Глава XXX. На острие клинка
Условленный срок подходил, и, чертя на карте курс вдоль побережья архипелага Креста – курс, у которого для нее не существовало продолжения – Эрнеста не чувствовала, что у нее дрожат руки. С того самого разговора в каюте Гарсии что-то внутри нее словно умерло: больше Морено не могла найти в собственном сердце ни страха, ни надежды, ни сострадания к другим узникам этой громадной эскадры. Окруженная живыми мертвецами, она и сама словно стала одной из них – лишь одна–единственная цель оправдывала ее существование, точно так же, как и у них; вот только для Эрнесты она зависела не от Гарсии, а от того, выполнил ли незадачливый доносчик, отправленный ею, свою миссию. Не струсил ли он? Смог ли найти дорогу до Тортуги, а уже там – выслушали ли его, пустили ли к Джону Рэдфорду?
Ответов на эти вопросы у девушки не было. Стиснув зубы, она ждала своего часа: Джека, по счастью, после неудачной попытки освобождения решили оставить на «Бесстрашном», но Эрнесте во избежание подозрений пришлось полностью отказаться от попыток с ним увидеться. Что сделали с ее другом за минувшую неделю, ей оставалось гадать – только Педро, относивший однажды еду пленному, смог мельком разглядеть его и вернулся, нисколько не обнадежив девушку своим мрачным видом. Вероятно, Джек, не выдержав пыток, все же указал Гарсии какое-то место: капитан на следующую ночь после неудавшегося побега явился к Эрнесте сам с плохо отмытыми от крови руками, приказав поменять курс по указанным координатам. Хотя конечную точку пути он так и не назвал, Морено смогла выполнить его требование, искусно проведя судно на новом маршруте по–прежнему вдоль берега архипелага Креста так, что это почти не вызвало вопросов. Рэдфорда оставили в покое и, вероятно, даже перестали пытать, но участь его была предрешена: обнаружив отсутствие бумаг или даже найдя их, в чем девушка сомневалась, испанский капитан убил бы его в любом случае.

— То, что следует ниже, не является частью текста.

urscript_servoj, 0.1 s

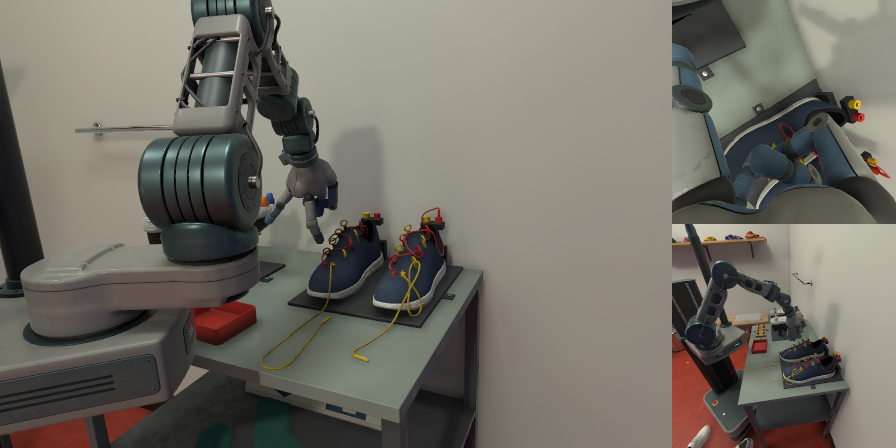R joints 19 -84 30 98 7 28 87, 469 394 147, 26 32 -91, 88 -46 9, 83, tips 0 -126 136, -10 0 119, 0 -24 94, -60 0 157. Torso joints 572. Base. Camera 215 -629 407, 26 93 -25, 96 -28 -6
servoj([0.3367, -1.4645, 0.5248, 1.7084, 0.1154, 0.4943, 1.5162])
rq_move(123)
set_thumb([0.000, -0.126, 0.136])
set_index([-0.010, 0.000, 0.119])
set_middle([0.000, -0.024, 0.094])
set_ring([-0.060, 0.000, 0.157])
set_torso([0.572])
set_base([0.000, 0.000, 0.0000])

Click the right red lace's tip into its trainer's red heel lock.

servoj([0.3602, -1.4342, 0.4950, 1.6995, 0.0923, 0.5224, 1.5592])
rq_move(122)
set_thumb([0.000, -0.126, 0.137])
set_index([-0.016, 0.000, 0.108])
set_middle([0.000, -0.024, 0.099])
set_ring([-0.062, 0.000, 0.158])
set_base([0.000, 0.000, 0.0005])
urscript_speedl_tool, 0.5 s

Но этот маневр позволял выиграть время, и Морено про себя радовалась находчивости друга, давшего ей столь удачный шанс на их освобождение.

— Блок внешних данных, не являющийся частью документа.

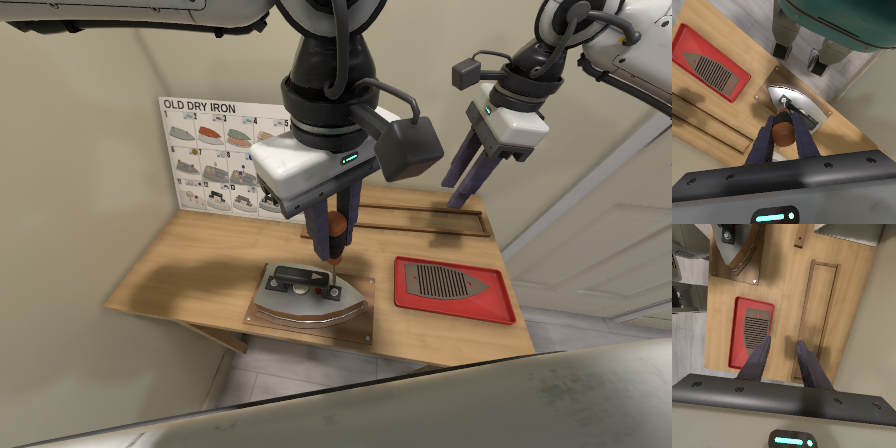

Впрочем, выбора у нее не было: после исчезновения с «Бесстрашного» того самого незадачливого матросика, донесшего на Эрнесту, на нее настороженно косились все офицеры–испанцы; несколько раз девушка откровенно замечала за собой слежку и могла лишь гадать, от них самих или непосредственно от капитана исходит инициатива той. Но напрямую никто ничего ей не высказывал – матросы же, напротив, заметив это, начинали относиться к ней с чувством, отдаленно напоминавшим ту симпатию, которую Морено всегда умела вызывать у подчиненных.
Об Эдварде Дойли и о своих родителях, надежда увидеться с которыми уже погасла в ее сердце, она почти не думала – хотя одному Богу и ей самой было известно, каких усилий это стоило Эрнесте. Она ждала, работала, снова ждала, окидывая все вокруг себя настороженным взглядом и впитывая каждую мелочь, способную помочь ей в осуществлении побега – а именно на него в первую очередь и стоило рассчитывать: хорошо зная капитана Рэдфорда–старшего, Морено понимала, что меньше всего от него стоит ожидать самоубийственной атаки в лоб.